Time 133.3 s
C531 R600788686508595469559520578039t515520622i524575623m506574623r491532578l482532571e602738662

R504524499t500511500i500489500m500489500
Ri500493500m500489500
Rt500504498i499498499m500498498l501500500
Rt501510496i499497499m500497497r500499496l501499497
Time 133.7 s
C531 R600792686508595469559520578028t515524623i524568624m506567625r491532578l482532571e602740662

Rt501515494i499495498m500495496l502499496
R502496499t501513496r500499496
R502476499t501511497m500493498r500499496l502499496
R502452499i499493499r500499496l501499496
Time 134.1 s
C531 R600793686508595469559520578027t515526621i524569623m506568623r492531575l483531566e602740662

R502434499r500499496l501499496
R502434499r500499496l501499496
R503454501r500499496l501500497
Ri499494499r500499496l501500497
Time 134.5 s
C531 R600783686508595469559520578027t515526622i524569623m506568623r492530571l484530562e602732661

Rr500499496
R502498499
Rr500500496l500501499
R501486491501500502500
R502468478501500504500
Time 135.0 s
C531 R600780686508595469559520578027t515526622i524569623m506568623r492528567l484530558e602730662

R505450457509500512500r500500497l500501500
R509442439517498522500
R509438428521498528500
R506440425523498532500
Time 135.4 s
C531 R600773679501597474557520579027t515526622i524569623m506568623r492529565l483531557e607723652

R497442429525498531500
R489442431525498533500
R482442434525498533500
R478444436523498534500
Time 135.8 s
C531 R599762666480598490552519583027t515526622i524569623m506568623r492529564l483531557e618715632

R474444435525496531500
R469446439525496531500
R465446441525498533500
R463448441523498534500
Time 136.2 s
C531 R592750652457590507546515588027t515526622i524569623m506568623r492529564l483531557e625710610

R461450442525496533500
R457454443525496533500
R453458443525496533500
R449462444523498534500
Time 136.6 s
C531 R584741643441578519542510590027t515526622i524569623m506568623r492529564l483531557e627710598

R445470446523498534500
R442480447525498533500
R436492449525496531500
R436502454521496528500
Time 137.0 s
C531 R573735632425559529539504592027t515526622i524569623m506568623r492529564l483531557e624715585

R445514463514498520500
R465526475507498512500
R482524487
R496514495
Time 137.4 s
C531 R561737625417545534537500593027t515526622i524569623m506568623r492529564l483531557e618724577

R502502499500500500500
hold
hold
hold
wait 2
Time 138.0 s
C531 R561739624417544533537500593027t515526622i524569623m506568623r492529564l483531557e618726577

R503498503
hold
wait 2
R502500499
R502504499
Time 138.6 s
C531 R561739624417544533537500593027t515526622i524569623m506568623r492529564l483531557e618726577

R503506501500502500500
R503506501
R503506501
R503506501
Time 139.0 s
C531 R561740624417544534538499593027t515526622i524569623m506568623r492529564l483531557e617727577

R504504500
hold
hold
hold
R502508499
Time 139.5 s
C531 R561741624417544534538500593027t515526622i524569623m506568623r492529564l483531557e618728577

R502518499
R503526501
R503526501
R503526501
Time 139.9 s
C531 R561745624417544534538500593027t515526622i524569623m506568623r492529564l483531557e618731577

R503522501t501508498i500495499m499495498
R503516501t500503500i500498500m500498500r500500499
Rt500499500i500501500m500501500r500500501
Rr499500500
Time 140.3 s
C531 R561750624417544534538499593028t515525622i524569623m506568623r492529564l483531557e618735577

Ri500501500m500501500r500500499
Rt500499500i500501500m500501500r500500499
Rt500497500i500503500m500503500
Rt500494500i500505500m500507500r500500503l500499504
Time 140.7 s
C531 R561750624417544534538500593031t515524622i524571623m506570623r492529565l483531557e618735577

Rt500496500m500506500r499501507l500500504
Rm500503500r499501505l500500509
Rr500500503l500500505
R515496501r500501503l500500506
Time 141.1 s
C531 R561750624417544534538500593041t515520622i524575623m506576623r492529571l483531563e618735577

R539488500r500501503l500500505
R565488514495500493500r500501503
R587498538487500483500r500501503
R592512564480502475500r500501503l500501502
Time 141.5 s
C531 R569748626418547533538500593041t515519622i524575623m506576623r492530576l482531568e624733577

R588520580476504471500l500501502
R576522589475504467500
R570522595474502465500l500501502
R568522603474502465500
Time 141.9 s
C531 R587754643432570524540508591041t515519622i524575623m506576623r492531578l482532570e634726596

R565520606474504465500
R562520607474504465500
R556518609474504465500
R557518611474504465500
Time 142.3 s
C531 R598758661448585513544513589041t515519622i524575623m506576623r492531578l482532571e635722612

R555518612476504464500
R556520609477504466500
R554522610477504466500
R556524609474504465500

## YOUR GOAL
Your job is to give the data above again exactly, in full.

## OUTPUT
Time 133.3 s
C531 R600788686508595469559520578039t515520622i524575623m506574623r491532578l482532571e602738662

R504524499t500511500i500489500m500489500
Ri500493500m500489500
Rt500504498i499498499m500498498l501500500
Rt501510496i499497499m500497497r500499496l501499497
Time 133.7 s
C531 R600792686508595469559520578028t515524623i524568624m506567625r491532578l482532571e602740662

Rt501515494i499495498m500495496l502499496
R502496499t501513496r500499496
R502476499t501511497m500493498r500499496l502499496
R502452499i499493499r500499496l501499496
Time 134.1 s
C531 R600793686508595469559520578027t515526621i524569623m506568623r492531575l483531566e602740662

R502434499r500499496l501499496
R502434499r500499496l501499496
R503454501r500499496l501500497
Ri499494499r500499496l501500497
Time 134.5 s
C531 R600783686508595469559520578027t515526622i524569623m506568623r492530571l484530562e602732661

Rr500499496
R502498499
Rr500500496l500501499
R501486491501500502500
R502468478501500504500
Time 135.0 s
C531 R600780686508595469559520578027t515526622i524569623m506568623r492528567l484530558e602730662

R505450457509500512500r500500497l500501500
R509442439517498522500
R509438428521498528500
R506440425523498532500
Time 135.4 s
C531 R600773679501597474557520579027t515526622i524569623m506568623r492529565l483531557e607723652

R497442429525498531500
R489442431525498533500
R482442434525498533500
R478444436523498534500
Time 135.8 s
C531 R599762666480598490552519583027t515526622i524569623m506568623r492529564l483531557e618715632

R474444435525496531500
R469446439525496531500
R465446441525498533500
R463448441523498534500
Time 136.2 s
C531 R592750652457590507546515588027t515526622i524569623m506568623r492529564l483531557e625710610

R461450442525496533500
R457454443525496533500
R453458443525496533500
R449462444523498534500
Time 136.6 s
C531 R584741643441578519542510590027t515526622i524569623m506568623r492529564l483531557e627710598

R445470446523498534500
R442480447525498533500
R436492449525496531500
R436502454521496528500
Time 137.0 s
C531 R573735632425559529539504592027t515526622i524569623m506568623r492529564l483531557e624715585

R445514463514498520500
R465526475507498512500
R482524487
R496514495
Time 137.4 s
C531 R561737625417545534537500593027t515526622i524569623m506568623r492529564l483531557e618724577

R502502499500500500500
hold
hold
hold
wait 2
Time 138.0 s
C531 R561739624417544533537500593027t515526622i524569623m506568623r492529564l483531557e618726577

R503498503
hold
wait 2
R502500499
R502504499
Time 138.6 s
C531 R561739624417544533537500593027t515526622i524569623m506568623r492529564l483531557e618726577

R503506501500502500500
R503506501
R503506501
R503506501
Time 139.0 s
C531 R561740624417544534538499593027t515526622i524569623m506568623r492529564l483531557e617727577

R504504500
hold
hold
hold
R502508499
Time 139.5 s
C531 R561741624417544534538500593027t515526622i524569623m506568623r492529564l483531557e618728577

R502518499
R503526501
R503526501
R503526501
Time 139.9 s
C531 R561745624417544534538500593027t515526622i524569623m506568623r492529564l483531557e618731577

R503522501t501508498i500495499m499495498
R503516501t500503500i500498500m500498500r500500499
Rt500499500i500501500m500501500r500500501
Rr499500500
Time 140.3 s
C531 R561750624417544534538499593028t515525622i524569623m506568623r492529564l483531557e618735577

Ri500501500m500501500r500500499
Rt500499500i500501500m500501500r500500499
Rt500497500i500503500m500503500
Rt500494500i500505500m500507500r500500503l500499504
Time 140.7 s
C531 R561750624417544534538500593031t515524622i524571623m506570623r492529565l483531557e618735577

Rt500496500m500506500r499501507l500500504
Rm500503500r499501505l500500509
Rr500500503l500500505
R515496501r500501503l500500506
Time 141.1 s
C531 R561750624417544534538500593041t515520622i524575623m506576623r492529571l483531563e618735577

R539488500r500501503l500500505
R565488514495500493500r500501503
R587498538487500483500r500501503
R592512564480502475500r500501503l500501502
Time 141.5 s
C531 R569748626418547533538500593041t515519622i524575623m506576623r492530576l482531568e624733577

R588520580476504471500l500501502
R576522589475504467500
R570522595474502465500l500501502
R568522603474502465500
Time 141.9 s
C531 R587754643432570524540508591041t515519622i524575623m506576623r492531578l482532570e634726596

R565520606474504465500
R562520607474504465500
R556518609474504465500
R557518611474504465500
Time 142.3 s
C531 R598758661448585513544513589041t515519622i524575623m506576623r492531578l482532571e635722612

R555518612476504464500
R556520609477504466500
R554522610477504466500
R556524609474504465500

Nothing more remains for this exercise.